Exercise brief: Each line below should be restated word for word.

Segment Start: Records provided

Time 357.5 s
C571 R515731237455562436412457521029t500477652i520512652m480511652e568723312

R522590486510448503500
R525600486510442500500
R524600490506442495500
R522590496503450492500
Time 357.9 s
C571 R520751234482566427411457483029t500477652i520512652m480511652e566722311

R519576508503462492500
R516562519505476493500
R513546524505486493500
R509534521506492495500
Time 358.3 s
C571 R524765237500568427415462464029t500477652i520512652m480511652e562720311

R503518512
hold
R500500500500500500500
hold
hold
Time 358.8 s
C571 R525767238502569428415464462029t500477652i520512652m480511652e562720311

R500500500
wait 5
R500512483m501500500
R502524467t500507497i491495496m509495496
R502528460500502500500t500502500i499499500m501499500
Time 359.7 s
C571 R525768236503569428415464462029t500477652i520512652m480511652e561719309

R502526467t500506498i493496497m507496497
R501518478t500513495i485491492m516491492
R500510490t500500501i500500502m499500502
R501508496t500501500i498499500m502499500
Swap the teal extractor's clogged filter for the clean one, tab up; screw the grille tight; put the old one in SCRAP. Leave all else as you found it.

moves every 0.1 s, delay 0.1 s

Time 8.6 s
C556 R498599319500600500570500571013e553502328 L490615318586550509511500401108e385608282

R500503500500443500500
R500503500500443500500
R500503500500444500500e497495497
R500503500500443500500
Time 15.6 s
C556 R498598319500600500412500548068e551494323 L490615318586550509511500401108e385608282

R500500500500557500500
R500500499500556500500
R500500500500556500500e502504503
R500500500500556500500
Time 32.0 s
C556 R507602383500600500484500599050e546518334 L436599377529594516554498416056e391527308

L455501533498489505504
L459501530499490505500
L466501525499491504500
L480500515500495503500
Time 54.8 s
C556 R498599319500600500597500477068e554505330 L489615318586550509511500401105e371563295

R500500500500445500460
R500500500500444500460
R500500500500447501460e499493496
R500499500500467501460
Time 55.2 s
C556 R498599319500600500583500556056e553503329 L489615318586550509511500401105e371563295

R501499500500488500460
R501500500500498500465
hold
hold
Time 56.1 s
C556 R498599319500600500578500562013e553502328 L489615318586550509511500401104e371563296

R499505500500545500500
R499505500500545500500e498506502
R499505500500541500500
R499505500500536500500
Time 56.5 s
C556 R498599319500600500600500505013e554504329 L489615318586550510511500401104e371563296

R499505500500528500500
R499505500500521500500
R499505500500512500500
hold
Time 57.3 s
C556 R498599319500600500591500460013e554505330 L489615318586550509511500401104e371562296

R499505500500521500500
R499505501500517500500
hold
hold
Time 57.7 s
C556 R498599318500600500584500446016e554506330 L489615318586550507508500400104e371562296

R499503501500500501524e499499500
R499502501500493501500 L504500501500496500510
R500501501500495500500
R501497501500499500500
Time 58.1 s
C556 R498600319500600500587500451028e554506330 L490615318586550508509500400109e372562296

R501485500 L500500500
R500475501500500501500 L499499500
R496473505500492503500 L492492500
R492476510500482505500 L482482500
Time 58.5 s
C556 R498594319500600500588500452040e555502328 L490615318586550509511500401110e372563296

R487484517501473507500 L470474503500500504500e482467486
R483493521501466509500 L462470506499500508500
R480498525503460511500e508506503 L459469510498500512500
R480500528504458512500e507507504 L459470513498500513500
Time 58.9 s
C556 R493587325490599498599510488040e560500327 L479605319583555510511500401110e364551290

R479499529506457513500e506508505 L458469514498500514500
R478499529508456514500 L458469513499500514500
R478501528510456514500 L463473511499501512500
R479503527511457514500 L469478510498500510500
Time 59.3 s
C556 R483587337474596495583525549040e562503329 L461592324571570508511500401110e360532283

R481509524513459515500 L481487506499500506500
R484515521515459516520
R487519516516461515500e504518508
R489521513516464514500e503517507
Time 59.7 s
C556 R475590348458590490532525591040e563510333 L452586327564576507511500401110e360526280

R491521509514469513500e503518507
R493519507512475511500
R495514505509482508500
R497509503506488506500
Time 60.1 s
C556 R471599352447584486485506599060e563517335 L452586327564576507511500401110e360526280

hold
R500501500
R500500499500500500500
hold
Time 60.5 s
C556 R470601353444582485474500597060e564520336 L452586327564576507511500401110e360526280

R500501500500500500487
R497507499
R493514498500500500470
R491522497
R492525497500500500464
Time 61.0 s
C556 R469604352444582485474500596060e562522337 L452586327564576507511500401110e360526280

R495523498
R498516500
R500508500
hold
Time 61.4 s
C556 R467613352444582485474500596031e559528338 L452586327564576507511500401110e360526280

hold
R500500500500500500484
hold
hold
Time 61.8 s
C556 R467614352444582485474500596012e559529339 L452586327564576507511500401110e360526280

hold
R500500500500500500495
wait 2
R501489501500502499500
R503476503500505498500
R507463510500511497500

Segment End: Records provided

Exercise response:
Time 357.5 s
C571 R515731237455562436412457521029t500477652i520512652m480511652e568723312

R522590486510448503500
R525600486510442500500
R524600490506442495500
R522590496503450492500
Time 357.9 s
C571 R520751234482566427411457483029t500477652i520512652m480511652e566722311

R519576508503462492500
R516562519505476493500
R513546524505486493500
R509534521506492495500
Time 358.3 s
C571 R524765237500568427415462464029t500477652i520512652m480511652e562720311

R503518512
hold
R500500500500500500500
hold
hold
Time 358.8 s
C571 R525767238502569428415464462029t500477652i520512652m480511652e562720311

R500500500
wait 5
R500512483m501500500
R502524467t500507497i491495496m509495496
R502528460500502500500t500502500i499499500m501499500
Time 359.7 s
C571 R525768236503569428415464462029t500477652i520512652m480511652e561719309

R502526467t500506498i493496497m507496497
R501518478t500513495i485491492m516491492
R500510490t500500501i500500502m499500502
R501508496t500501500i498499500m502499500
Swap the teal extractor's clogged filter for the clean one, tab up; screw the grille tight; put the old one in SCRAP. Leave all else as you found it.

moves every 0.1 s, delay 0.1 s

Time 8.6 s
C556 R498599319500600500570500571013e553502328 L490615318586550509511500401108e385608282

R500503500500443500500
R500503500500443500500
R500503500500444500500e497495497
R500503500500443500500
Time 15.6 s
C556 R498598319500600500412500548068e551494323 L490615318586550509511500401108e385608282

R500500500500557500500
R500500499500556500500
R500500500500556500500e502504503
R500500500500556500500
Time 32.0 s
C556 R507602383500600500484500599050e546518334 L436599377529594516554498416056e391527308

L455501533498489505504
L459501530499490505500
L466501525499491504500
L480500515500495503500
Time 54.8 s
C556 R498599319500600500597500477068e554505330 L489615318586550509511500401105e371563295

R500500500500445500460
R500500500500444500460
R500500500500447501460e499493496
R500499500500467501460
Time 55.2 s
C556 R498599319500600500583500556056e553503329 L489615318586550509511500401105e371563295

R501499500500488500460
R501500500500498500465
hold
hold
Time 56.1 s
C556 R498599319500600500578500562013e553502328 L489615318586550509511500401104e371563296

R499505500500545500500
R499505500500545500500e498506502
R499505500500541500500
R499505500500536500500
Time 56.5 s
C556 R498599319500600500600500505013e554504329 L489615318586550510511500401104e371563296

R499505500500528500500
R499505500500521500500
R499505500500512500500
hold
Time 57.3 s
C556 R498599319500600500591500460013e554505330 L489615318586550509511500401104e371562296

R499505500500521500500
R499505501500517500500
hold
hold
Time 57.7 s
C556 R498599318500600500584500446016e554506330 L489615318586550507508500400104e371562296

R499503501500500501524e499499500
R499502501500493501500 L504500501500496500510
R500501501500495500500
R501497501500499500500
Time 58.1 s
C556 R498600319500600500587500451028e554506330 L490615318586550508509500400109e372562296

R501485500 L500500500
R500475501500500501500 L499499500
R496473505500492503500 L492492500
R492476510500482505500 L482482500
Time 58.5 s
C556 R498594319500600500588500452040e555502328 L490615318586550509511500401110e372563296

R487484517501473507500 L470474503500500504500e482467486
R483493521501466509500 L462470506499500508500
R480498525503460511500e508506503 L459469510498500512500
R480500528504458512500e507507504 L459470513498500513500
Time 58.9 s
C556 R493587325490599498599510488040e560500327 L479605319583555510511500401110e364551290

R479499529506457513500e506508505 L458469514498500514500
R478499529508456514500 L458469513499500514500
R478501528510456514500 L463473511499501512500
R479503527511457514500 L469478510498500510500
Time 59.3 s
C556 R483587337474596495583525549040e562503329 L461592324571570508511500401110e360532283

R481509524513459515500 L481487506499500506500
R484515521515459516520
R487519516516461515500e504518508
R489521513516464514500e503517507
Time 59.7 s
C556 R475590348458590490532525591040e563510333 L452586327564576507511500401110e360526280

R491521509514469513500e503518507
R493519507512475511500
R495514505509482508500
R497509503506488506500
Time 60.1 s
C556 R471599352447584486485506599060e563517335 L452586327564576507511500401110e360526280

hold
R500501500
R500500499500500500500
hold
Time 60.5 s
C556 R470601353444582485474500597060e564520336 L452586327564576507511500401110e360526280

R500501500500500500487
R497507499
R493514498500500500470
R491522497
R492525497500500500464
Time 61.0 s
C556 R469604352444582485474500596060e562522337 L452586327564576507511500401110e360526280

R495523498
R498516500
R500508500
hold
Time 61.4 s
C556 R467613352444582485474500596031e559528338 L452586327564576507511500401110e360526280

hold
R500500500500500500484
hold
hold
Time 61.8 s
C556 R467614352444582485474500596012e559529339 L452586327564576507511500401110e360526280

hold
R500500500500500500495
wait 2
R501489501500502499500
R503476503500505498500
R507463510500511497500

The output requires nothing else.